Filipo Levi
- Born: 6 September 1979 (age 46) Huntly, New Zealand
- Height: 1.96 m (6 ft 5 in)
- Weight: 120 kg (260 lb)
- School: Logan Park High School Otago Boys' High School
- University: Otago University BA Pacific Studies and Masters Degree Indigenous studies

Rugby union career
- Position(s): Lock, Back row

Senior career
- Years: Team / Apps / (Points)
- 2007–2009: Ricoh Black Rams
- 2009: Ospreys
- 2009–2011: Newcastle Falcons / 45 / (0)
- 2011-2012: Nottingham / 8 / (0)

Provincial / State sides
- Years: Team / Apps / (Points)
- 2000-2006: Otago / 70 / (0)
- 2011-2012: Tasman / 13 / (0)

Super Rugby
- Years: Team / Apps / (Points)
- 2002–07: Highlanders / 63

International career
- Years: Team / Apps / (Points)
- 2007-2011: Samoa / 25 / (0)
- 2004-2008: Pacific Islanders / 5 / (0)

= Filipo Levi =

Samoa international rugby union player

Filipo Levi is the former International Rugby Captain for Manu Samoa and captained teams from a local and international stage from 2000 to 2013.

In 2011 Filipo was bestowed with the ancient Samoan chief Tulafale-orator speaking title of Mulitalo from the village of Lano in Savai'i Samoa. The Samoan chief system is over 3000 years and a Tulafale chief title is one to lead by serving the people.

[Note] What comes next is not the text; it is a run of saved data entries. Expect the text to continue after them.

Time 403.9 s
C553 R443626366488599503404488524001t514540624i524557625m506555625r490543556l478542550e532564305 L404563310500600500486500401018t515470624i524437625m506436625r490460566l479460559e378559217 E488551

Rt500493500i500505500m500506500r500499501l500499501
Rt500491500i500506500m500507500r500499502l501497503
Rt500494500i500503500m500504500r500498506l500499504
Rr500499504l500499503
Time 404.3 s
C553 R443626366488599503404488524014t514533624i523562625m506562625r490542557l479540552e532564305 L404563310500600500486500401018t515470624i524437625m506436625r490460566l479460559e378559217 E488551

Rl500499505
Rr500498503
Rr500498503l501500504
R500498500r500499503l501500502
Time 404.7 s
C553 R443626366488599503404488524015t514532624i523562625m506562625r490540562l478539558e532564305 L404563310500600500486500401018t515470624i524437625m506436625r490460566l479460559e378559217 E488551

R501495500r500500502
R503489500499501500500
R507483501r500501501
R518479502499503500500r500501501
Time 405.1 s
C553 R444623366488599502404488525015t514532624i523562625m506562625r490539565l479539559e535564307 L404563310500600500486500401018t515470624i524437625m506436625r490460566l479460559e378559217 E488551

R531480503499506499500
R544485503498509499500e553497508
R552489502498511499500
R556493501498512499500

In 2018, Filipo Founded the RUBC Rugby Union Business Club. RUBC is a social initiative in supporting Rugby players in their transitioning and starting their businesses and careers. RUBC is a metaphor of surrounding a Rugby player with mentors, business coaches, financial advisors and entrepreneurs to plan to succeed in life after sport. When the spotlight fades, RUBC is filling this gap to continue the team in life after Rugby.

Filipo attained his masters and bachelor's degree from the University of Otago while playing professional Rugby.

==Career==
International

Levi was part of the Samoa squad at the 2007 Rugby World Cup, but a severe eye socket injury forced him out of the tournament. Levi was a member of the Samoa squad at the 2011 Rugby World Cup. In 2008 Levi took over the Manu Samoa captaincy after long time captain Semo Sititi focused on playing and all but retired from International duties.
In 2011 Levi again Captained Manu Samoa against Ikale Tahi Tonga in Fiji before playing the Wallabies Australian Rugby team where Manu Samoa were victorious in Sydney.

New Zealand

Levi grew up in Glen Innes Auckland before moving to Dunedin where his Father Reverend Fogatia Lavea Levi was accepted into University of Otago Knox Theological Studies. He attended Logan Park High School before joining Otago Boys' High School where they were the first team from the South Island to have won the national 1st XV competition in 1998, playing alongside future All Black Captain Richie McCaw.

Levi was then selected for the New Zealand Colts that won the 2000 U21 World Cup in New Zealand playing alongside the likes of Carl Hayman, Keven Mealamu, Mils Muliaina, Seilala Mapusua, Aaron Mauger, Gavin Williams, Clarke Dermody, Ben Blair, Rodney Sooialo, Jerry Collins and Richie McCaw

Levi played for the local Dunedin club Alhambra Union from 1999-2007 and for Otago Rugby 2000-2006. Levi signed for Super 12 side the Highlanders in 2002 and went on to become one of their most capped players leaving in 2007. Levi played his final club games for Auckland Marist Tamaki in 2012-2013.

In 2016 Filipo Coached Auckland Marist Tamaki and finished in 2018 and is involved with College Rifles Rugby since 2019-2020.

UK

In February 2009 the Ospreys signed him from Japanese side Ricoh Black Rams. At the end of the 2008–09 Magners League he signed for Premiership side Newcastle Falcons as primarily a back row player. In November 2011 Nottingham signed him from Newcastle Falcons until the end of the 2011–12 RFU Championship.